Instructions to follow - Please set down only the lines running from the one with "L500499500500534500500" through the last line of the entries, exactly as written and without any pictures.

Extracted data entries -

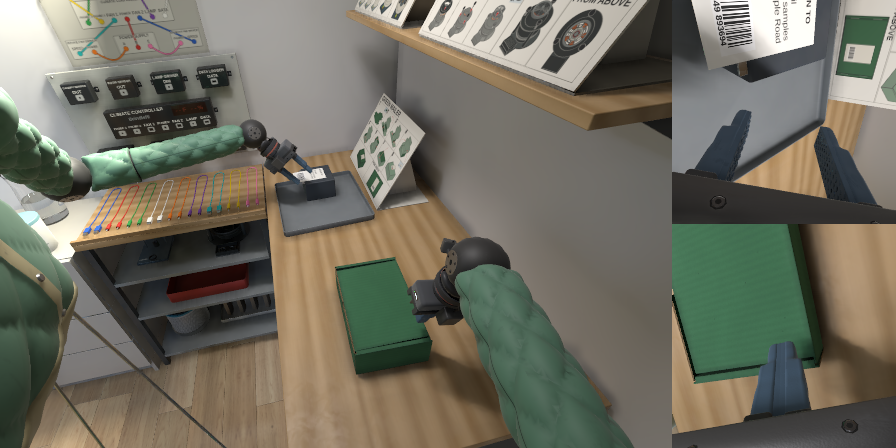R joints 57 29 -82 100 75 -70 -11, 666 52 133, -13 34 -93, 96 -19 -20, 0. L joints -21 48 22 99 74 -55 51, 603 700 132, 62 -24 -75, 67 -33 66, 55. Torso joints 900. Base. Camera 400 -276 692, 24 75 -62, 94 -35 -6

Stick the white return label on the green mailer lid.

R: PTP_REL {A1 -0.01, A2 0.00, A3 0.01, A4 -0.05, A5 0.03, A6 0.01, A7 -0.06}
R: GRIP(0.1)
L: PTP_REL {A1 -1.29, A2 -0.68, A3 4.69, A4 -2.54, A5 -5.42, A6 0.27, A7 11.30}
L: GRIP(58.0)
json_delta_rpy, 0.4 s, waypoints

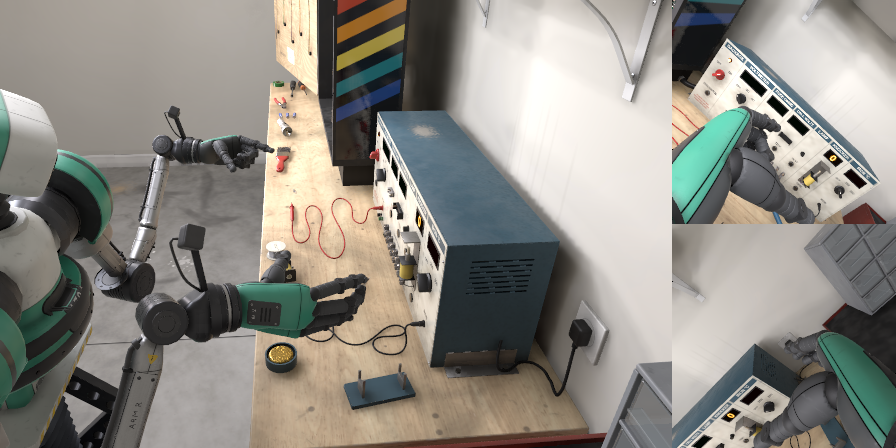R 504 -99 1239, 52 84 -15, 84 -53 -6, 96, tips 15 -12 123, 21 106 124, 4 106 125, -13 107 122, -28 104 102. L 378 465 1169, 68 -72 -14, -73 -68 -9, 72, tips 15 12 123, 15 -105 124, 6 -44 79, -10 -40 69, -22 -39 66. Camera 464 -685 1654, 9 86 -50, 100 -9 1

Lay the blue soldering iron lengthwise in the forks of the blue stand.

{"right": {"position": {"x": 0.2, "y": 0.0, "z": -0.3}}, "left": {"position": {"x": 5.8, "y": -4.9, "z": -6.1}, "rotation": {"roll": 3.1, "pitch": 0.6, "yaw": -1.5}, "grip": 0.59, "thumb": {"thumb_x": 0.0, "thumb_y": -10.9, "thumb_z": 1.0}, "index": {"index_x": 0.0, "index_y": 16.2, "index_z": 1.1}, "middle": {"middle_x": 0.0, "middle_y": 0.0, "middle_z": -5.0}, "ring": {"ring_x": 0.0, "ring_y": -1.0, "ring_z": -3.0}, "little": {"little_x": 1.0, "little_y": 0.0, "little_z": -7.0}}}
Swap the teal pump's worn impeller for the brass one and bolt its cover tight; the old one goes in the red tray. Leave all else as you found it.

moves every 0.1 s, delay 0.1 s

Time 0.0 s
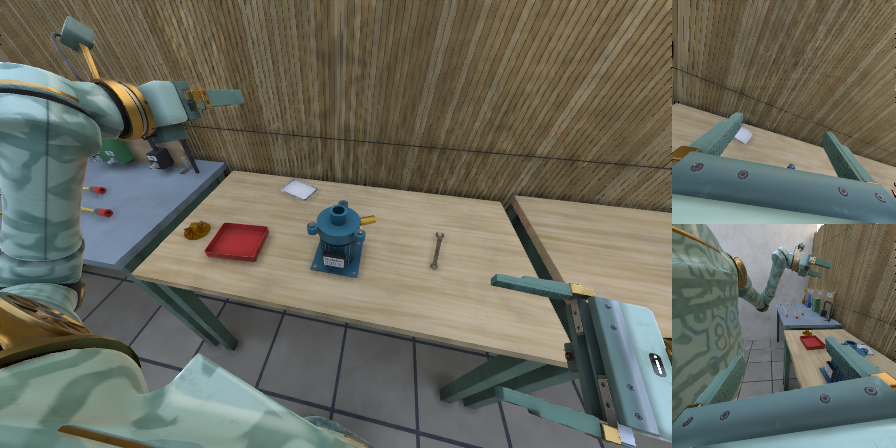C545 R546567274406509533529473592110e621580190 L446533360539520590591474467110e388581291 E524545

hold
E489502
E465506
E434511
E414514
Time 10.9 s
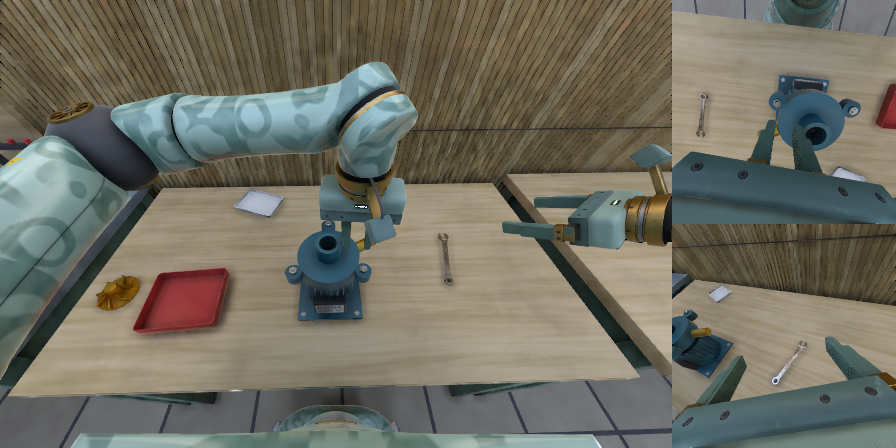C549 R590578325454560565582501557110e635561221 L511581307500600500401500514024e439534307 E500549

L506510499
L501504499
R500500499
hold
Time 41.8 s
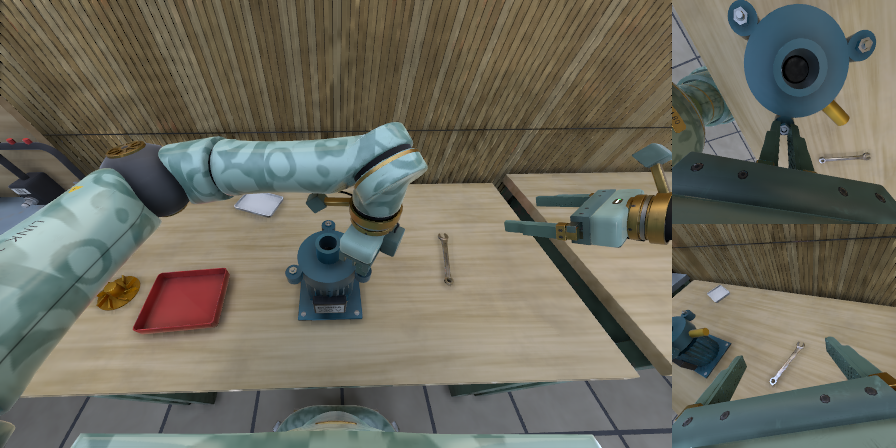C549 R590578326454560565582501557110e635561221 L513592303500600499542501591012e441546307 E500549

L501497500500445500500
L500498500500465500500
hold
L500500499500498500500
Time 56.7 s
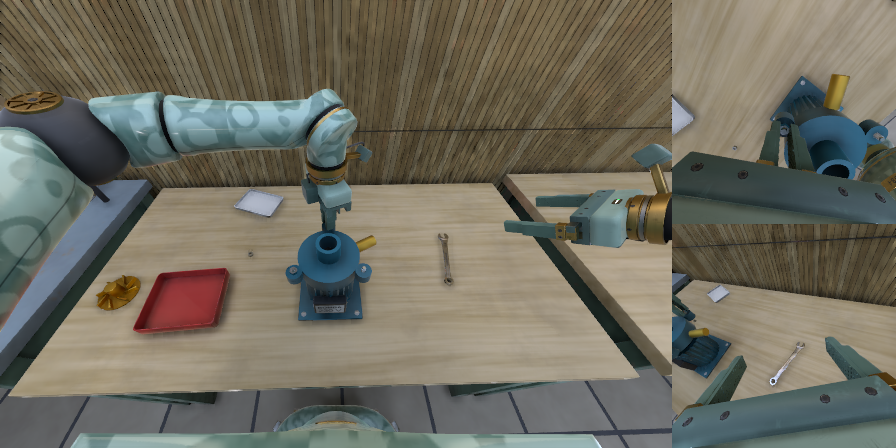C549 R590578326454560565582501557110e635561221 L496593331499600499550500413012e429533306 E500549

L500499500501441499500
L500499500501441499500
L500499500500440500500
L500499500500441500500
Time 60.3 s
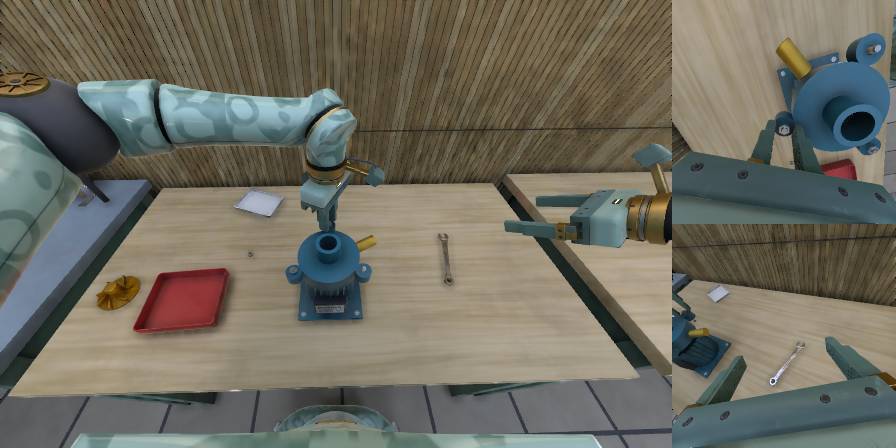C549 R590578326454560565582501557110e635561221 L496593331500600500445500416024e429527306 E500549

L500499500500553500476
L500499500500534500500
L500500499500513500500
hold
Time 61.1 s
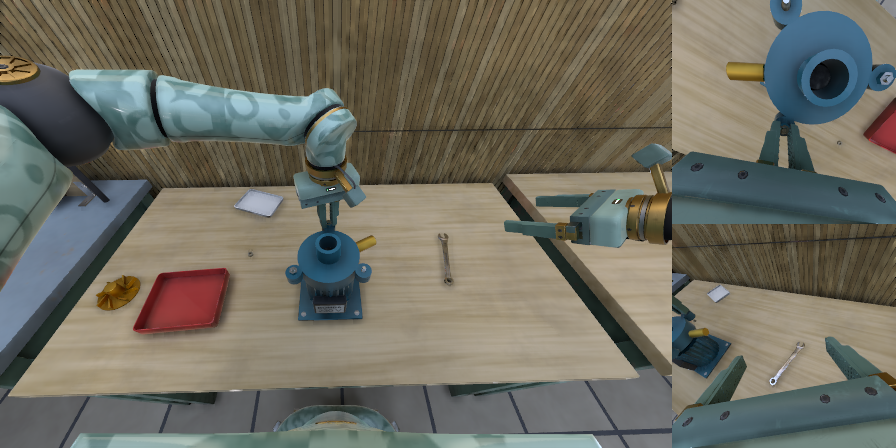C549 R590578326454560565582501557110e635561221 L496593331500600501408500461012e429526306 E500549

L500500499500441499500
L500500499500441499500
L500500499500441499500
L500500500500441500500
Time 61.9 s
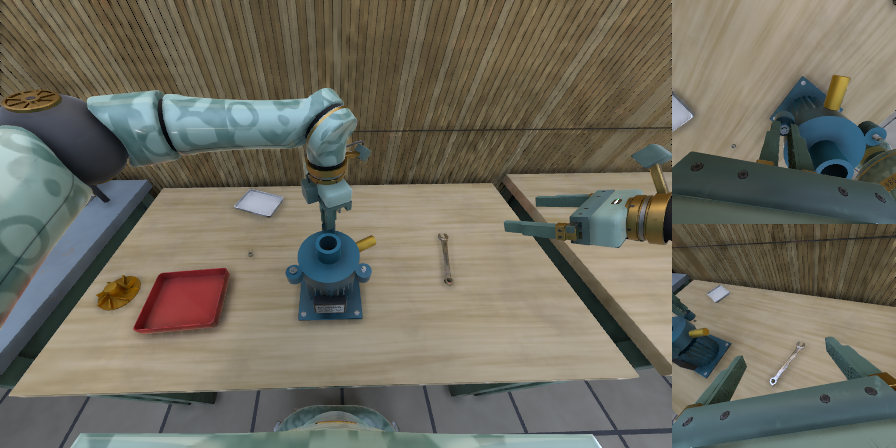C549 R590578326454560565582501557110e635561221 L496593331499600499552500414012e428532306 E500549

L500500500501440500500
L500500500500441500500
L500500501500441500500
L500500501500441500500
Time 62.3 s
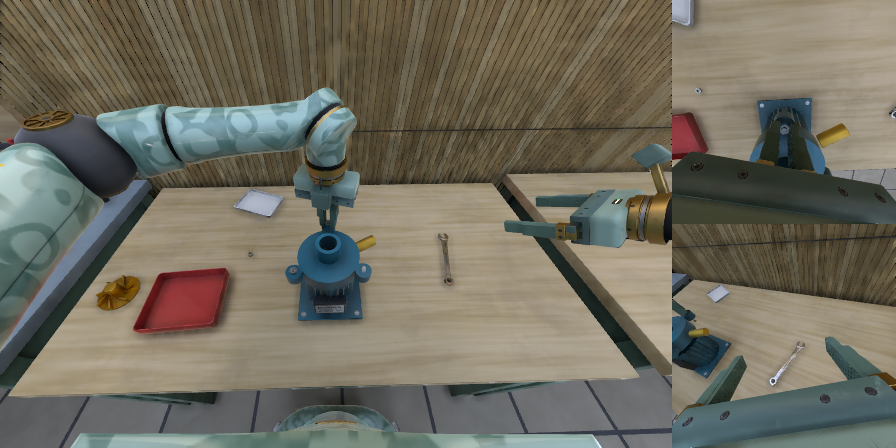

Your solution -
L500499500500534500500
L500500499500513500500
hold
Time 61.1 s
C549 R590578326454560565582501557110e635561221 L496593331500600501408500461012e429526306 E500549

L500500499500441499500
L500500499500441499500
L500500499500441499500
L500500500500441500500
Time 61.9 s
C549 R590578326454560565582501557110e635561221 L496593331499600499552500414012e428532306 E500549

L500500500501440500500
L500500500500441500500
L500500501500441500500
L500500501500441500500
Time 62.3 s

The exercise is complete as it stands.